Oleh : Ahmaf Fuadi Akbar
KH Abdurrahman Wahid, yang akrab disapa Gus Dur, meninggalkan warisan yang tak ternilai bagi bangsa Indonesia dalam hal harmonisasi agama dan kebangsaan. Sosoknya yang unik sebagai seorang ulama sekaligus negarawan telah memberikan teladan bagaimana agama dan nasionalisme dapat berjalan beriringan dengan harmonis.
Pluralisme sebagai Jalan Hidup
Gus Dur tidak sekadar berbicara tentang toleransi, tetapi mempraktikkannya dalam kehidupan sehari-hari. Sebagai pemimpin Nahdlatul Ulama (NU), organisasi Islam terbesar di Indonesia, beliau justru dikenal dekat dengan tokoh-tokoh lintas agama. Persahabatannya dengan tokoh-tokoh Katolik, Protestan, Hindu, Buddha, dan Konghucu menunjukkan bahwa perbedaan agama bukanlah penghalang untuk menjalin hubungan yang erat.
Pribumisasi Islam
Salah satu pemikiran brilian Gus Dur adalah konsep “pribumisasi Islam”. Beliau memahami bahwa Islam dapat beradaptasi dengan budaya lokal tanpa kehilangan nilai-nilai fundamentalnya. Pendekatan ini membuat Islam di Indonesia memiliki karakteristik yang unik, dimana nilai-nilai keislaman dapat berdampingan dengan kearifan lokal. Hal ini menjadi contoh bagaimana agama dapat memperkaya, bukan menghapus, identitas budaya suatu bangsa.
Membela yang Tertindas
Gus Dur tidak pernah ragu untuk membela kelompok minoritas dan yang tertindas. Ketika menjabat sebagai Presiden RI, beliau mengakui hak-hak warga Tionghoa dengan mencabut larangan perayaan Imlek dan penggunaan aksara Mandarin.
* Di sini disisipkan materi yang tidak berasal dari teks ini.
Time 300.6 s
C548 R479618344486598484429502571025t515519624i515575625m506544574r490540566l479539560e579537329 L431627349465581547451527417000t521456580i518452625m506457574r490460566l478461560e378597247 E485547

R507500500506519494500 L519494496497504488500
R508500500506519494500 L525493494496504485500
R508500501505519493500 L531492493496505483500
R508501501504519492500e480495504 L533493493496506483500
Beliau juga membela penganut Konghucu untuk mendapatkan pengakuan sebagai agama resmi di Indonesia. Keberaniannya membela minoritas membuktikan bahwa pemimpin sejati harus mampu melindungi seluruh warga negara tanpa memandang latar belakang agama dan etnis.
Nasionalisme yang Inklusif
Pemahaman Gus Dur tentang nasionalisme sangat mendalam dan inklusif. Baginya, mencintai bangsa tidak berarti harus memusuhi bangsa lain, dan menjadi religius tidak berarti harus menolak modernitas. Beliau mengajarkan bahwa kekuatan Indonesia justru terletak pada keberagamannya, bukan pada keseragaman. Prinsip “Bhinneka Tunggal Ika” bukan sekadar slogan, tetapi nilai yang harus dihidupi dalam keseharian.
Humor sebagai Jembatan Perdamaian
Salah satu cara unik Gus Dur dalam menjembatani perbedaan adalah melalui humor. Di tengah situasi yang tegang, beliau sering menggunakan humor untuk mencairkan suasana dan membuka dialog. Kemampuannya untuk membuat orang tertawa sambil berpikir menunjukkan bahwa perdamaian dan harmoni bisa dicapai dengan cara-cara yang menyenangkan.
Warisan untuk Generasi Mendatang
Teladan Gus Dur dalam harmonisasi agama dan bangsa masih sangat relevan untuk Indonesia saat ini. Di tengah meningkatnya intoleransi dan ekstremisme, pemikiran dan praktik hidup Gus Dur bisa menjadi panduan. Beliau menunjukkan bahwa menjadi religius tidak berarti harus eksklusif, dan menjadi nasionalis tidak berarti harus anti-agama.
Keteladanan Gus Dur mengajarkan kita bahwa harmonisasi agama dan bangsa bukanlah sesuatu yang mustahil. Diperlukan keberanian untuk keluar dari zona nyaman, keterbukaan untuk menerima perbedaan, dan kebijaksanaan untuk melihat keindahan dalam keberagaman. Warisan pemikiran dan teladan hidupnya akan terus menjadi inspirasi bagi generasi mendatang dalam membangun Indonesia yang damai dan harmonis.